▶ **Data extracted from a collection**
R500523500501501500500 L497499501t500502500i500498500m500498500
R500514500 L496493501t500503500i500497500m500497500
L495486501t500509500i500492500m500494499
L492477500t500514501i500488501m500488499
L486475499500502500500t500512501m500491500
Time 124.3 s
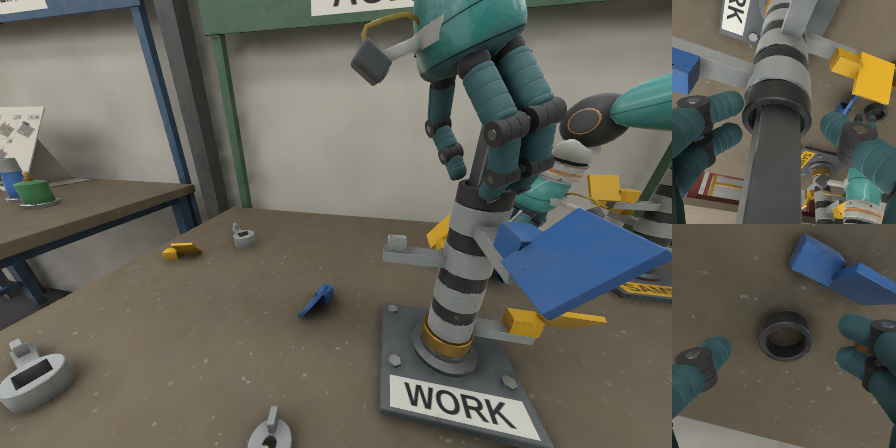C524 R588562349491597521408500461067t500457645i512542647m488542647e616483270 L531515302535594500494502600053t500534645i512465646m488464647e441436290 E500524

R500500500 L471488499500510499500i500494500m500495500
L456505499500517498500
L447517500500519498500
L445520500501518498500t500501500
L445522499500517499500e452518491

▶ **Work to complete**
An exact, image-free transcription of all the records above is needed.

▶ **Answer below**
R500523500501501500500 L497499501t500502500i500498500m500498500
R500514500 L496493501t500503500i500497500m500497500
L495486501t500509500i500492500m500494499
L492477500t500514501i500488501m500488499
L486475499500502500500t500512501m500491500
Time 124.3 s
C524 R588562349491597521408500461067t500457645i512542647m488542647e616483270 L531515302535594500494502600053t500534645i512465646m488464647e441436290 E500524

R500500500 L471488499500510499500i500494500m500495500
L456505499500517498500
L447517500500519498500
L445520500501518498500t500501500
L445522499500517499500e452518491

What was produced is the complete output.